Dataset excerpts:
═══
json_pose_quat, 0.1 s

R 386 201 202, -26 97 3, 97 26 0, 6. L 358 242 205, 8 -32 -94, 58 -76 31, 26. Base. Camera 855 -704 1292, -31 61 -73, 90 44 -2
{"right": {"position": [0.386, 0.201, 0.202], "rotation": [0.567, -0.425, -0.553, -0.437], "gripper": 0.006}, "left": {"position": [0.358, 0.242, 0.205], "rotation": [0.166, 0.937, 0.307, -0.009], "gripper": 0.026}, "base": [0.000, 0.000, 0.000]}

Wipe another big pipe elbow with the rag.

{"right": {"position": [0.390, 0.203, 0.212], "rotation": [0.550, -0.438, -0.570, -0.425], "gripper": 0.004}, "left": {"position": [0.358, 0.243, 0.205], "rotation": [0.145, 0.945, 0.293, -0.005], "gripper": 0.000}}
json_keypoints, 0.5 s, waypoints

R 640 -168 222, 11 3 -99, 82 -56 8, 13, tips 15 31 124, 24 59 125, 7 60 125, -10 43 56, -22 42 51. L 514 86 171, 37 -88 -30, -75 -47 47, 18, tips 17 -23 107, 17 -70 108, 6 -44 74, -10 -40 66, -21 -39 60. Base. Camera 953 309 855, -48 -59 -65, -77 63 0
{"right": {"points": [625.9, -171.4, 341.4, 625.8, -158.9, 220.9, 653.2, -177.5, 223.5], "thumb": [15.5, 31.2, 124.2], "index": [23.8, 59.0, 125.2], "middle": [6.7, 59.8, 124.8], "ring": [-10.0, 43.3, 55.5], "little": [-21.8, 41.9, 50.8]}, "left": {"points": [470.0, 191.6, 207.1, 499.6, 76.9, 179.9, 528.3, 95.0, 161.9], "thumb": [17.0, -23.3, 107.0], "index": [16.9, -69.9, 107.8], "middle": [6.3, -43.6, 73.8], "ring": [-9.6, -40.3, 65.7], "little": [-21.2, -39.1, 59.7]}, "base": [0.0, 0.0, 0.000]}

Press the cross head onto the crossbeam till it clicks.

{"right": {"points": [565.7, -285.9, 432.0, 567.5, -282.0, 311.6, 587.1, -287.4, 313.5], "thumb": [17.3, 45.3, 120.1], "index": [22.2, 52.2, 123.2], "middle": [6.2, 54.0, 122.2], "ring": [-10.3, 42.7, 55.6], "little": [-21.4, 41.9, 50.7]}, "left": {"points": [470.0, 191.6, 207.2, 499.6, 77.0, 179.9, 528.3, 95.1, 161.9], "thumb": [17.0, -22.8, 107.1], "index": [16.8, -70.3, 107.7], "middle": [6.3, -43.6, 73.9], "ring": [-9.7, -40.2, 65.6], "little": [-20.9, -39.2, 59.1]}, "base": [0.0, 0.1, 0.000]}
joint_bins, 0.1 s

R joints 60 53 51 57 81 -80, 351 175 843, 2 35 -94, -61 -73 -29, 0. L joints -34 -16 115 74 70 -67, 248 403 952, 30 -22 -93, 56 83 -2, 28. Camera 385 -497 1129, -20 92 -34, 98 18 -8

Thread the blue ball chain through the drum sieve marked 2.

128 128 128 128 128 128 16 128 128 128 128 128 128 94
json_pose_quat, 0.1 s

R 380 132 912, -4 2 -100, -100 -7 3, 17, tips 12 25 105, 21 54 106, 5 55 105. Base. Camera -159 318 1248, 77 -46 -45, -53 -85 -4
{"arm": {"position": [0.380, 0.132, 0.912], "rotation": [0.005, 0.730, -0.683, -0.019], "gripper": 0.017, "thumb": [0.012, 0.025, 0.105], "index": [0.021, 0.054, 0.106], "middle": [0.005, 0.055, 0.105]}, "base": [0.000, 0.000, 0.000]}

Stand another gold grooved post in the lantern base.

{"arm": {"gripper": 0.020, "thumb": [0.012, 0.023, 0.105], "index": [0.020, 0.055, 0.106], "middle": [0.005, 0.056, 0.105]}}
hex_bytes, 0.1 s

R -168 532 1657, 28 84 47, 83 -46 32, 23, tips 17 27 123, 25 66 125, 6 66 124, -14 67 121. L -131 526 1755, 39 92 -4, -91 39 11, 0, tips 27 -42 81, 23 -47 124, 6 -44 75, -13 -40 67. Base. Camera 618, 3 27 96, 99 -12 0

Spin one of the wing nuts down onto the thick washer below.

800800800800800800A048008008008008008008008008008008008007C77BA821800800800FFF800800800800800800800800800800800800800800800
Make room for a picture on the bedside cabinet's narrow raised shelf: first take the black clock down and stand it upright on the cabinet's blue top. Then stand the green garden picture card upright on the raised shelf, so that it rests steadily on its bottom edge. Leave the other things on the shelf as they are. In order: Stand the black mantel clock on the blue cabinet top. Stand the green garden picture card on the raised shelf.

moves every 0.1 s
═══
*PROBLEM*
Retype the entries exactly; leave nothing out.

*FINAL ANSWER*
json_pose_quat, 0.1 s

R 386 201 202, -26 97 3, 97 26 0, 6. L 358 242 205, 8 -32 -94, 58 -76 31, 26. Base. Camera 855 -704 1292, -31 61 -73, 90 44 -2
{"right": {"position": [0.386, 0.201, 0.202], "rotation": [0.567, -0.425, -0.553, -0.437], "gripper": 0.006}, "left": {"position": [0.358, 0.242, 0.205], "rotation": [0.166, 0.937, 0.307, -0.009], "gripper": 0.026}, "base": [0.000, 0.000, 0.000]}

Wipe another big pipe elbow with the rag.

{"right": {"position": [0.390, 0.203, 0.212], "rotation": [0.550, -0.438, -0.570, -0.425], "gripper": 0.004}, "left": {"position": [0.358, 0.243, 0.205], "rotation": [0.145, 0.945, 0.293, -0.005], "gripper": 0.000}}
json_keypoints, 0.5 s, waypoints

R 640 -168 222, 11 3 -99, 82 -56 8, 13, tips 15 31 124, 24 59 125, 7 60 125, -10 43 56, -22 42 51. L 514 86 171, 37 -88 -30, -75 -47 47, 18, tips 17 -23 107, 17 -70 108, 6 -44 74, -10 -40 66, -21 -39 60. Base. Camera 953 309 855, -48 -59 -65, -77 63 0
{"right": {"points": [625.9, -171.4, 341.4, 625.8, -158.9, 220.9, 653.2, -177.5, 223.5], "thumb": [15.5, 31.2, 124.2], "index": [23.8, 59.0, 125.2], "middle": [6.7, 59.8, 124.8], "ring": [-10.0, 43.3, 55.5], "little": [-21.8, 41.9, 50.8]}, "left": {"points": [470.0, 191.6, 207.1, 499.6, 76.9, 179.9, 528.3, 95.0, 161.9], "thumb": [17.0, -23.3, 107.0], "index": [16.9, -69.9, 107.8], "middle": [6.3, -43.6, 73.8], "ring": [-9.6, -40.3, 65.7], "little": [-21.2, -39.1, 59.7]}, "base": [0.0, 0.0, 0.000]}

Press the cross head onto the crossbeam till it clicks.

{"right": {"points": [565.7, -285.9, 432.0, 567.5, -282.0, 311.6, 587.1, -287.4, 313.5], "thumb": [17.3, 45.3, 120.1], "index": [22.2, 52.2, 123.2], "middle": [6.2, 54.0, 122.2], "ring": [-10.3, 42.7, 55.6], "little": [-21.4, 41.9, 50.7]}, "left": {"points": [470.0, 191.6, 207.2, 499.6, 77.0, 179.9, 528.3, 95.1, 161.9], "thumb": [17.0, -22.8, 107.1], "index": [16.8, -70.3, 107.7], "middle": [6.3, -43.6, 73.9], "ring": [-9.7, -40.2, 65.6], "little": [-20.9, -39.2, 59.1]}, "base": [0.0, 0.1, 0.000]}
joint_bins, 0.1 s

R joints 60 53 51 57 81 -80, 351 175 843, 2 35 -94, -61 -73 -29, 0. L joints -34 -16 115 74 70 -67, 248 403 952, 30 -22 -93, 56 83 -2, 28. Camera 385 -497 1129, -20 92 -34, 98 18 -8

Thread the blue ball chain through the drum sieve marked 2.

128 128 128 128 128 128 16 128 128 128 128 128 128 94
json_pose_quat, 0.1 s

R 380 132 912, -4 2 -100, -100 -7 3, 17, tips 12 25 105, 21 54 106, 5 55 105. Base. Camera -159 318 1248, 77 -46 -45, -53 -85 -4
{"arm": {"position": [0.380, 0.132, 0.912], "rotation": [0.005, 0.730, -0.683, -0.019], "gripper": 0.017, "thumb": [0.012, 0.025, 0.105], "index": [0.021, 0.054, 0.106], "middle": [0.005, 0.055, 0.105]}, "base": [0.000, 0.000, 0.000]}

Stand another gold grooved post in the lantern base.

{"arm": {"gripper": 0.020, "thumb": [0.012, 0.023, 0.105], "index": [0.020, 0.055, 0.106], "middle": [0.005, 0.056, 0.105]}}
hex_bytes, 0.1 s

R -168 532 1657, 28 84 47, 83 -46 32, 23, tips 17 27 123, 25 66 125, 6 66 124, -14 67 121. L -131 526 1755, 39 92 -4, -91 39 11, 0, tips 27 -42 81, 23 -47 124, 6 -44 75, -13 -40 67. Base. Camera 618, 3 27 96, 99 -12 0

Spin one of the wing nuts down onto the thick washer below.

800800800800800800A048008008008008008008008008008008008007C77BA821800800800FFF800800800800800800800800800800800800800800800
Make room for a picture on the bedside cabinet's narrow raised shelf: first take the black clock down and stand it upright on the cabinet's blue top. Then stand the green garden picture card upright on the raised shelf, so that it rests steadily on its bottom edge. Leave the other things on the shelf as they are. In order: Stand the black mantel clock on the blue cabinet top. Stand the green garden picture card on the raised shelf.

moves every 0.1 s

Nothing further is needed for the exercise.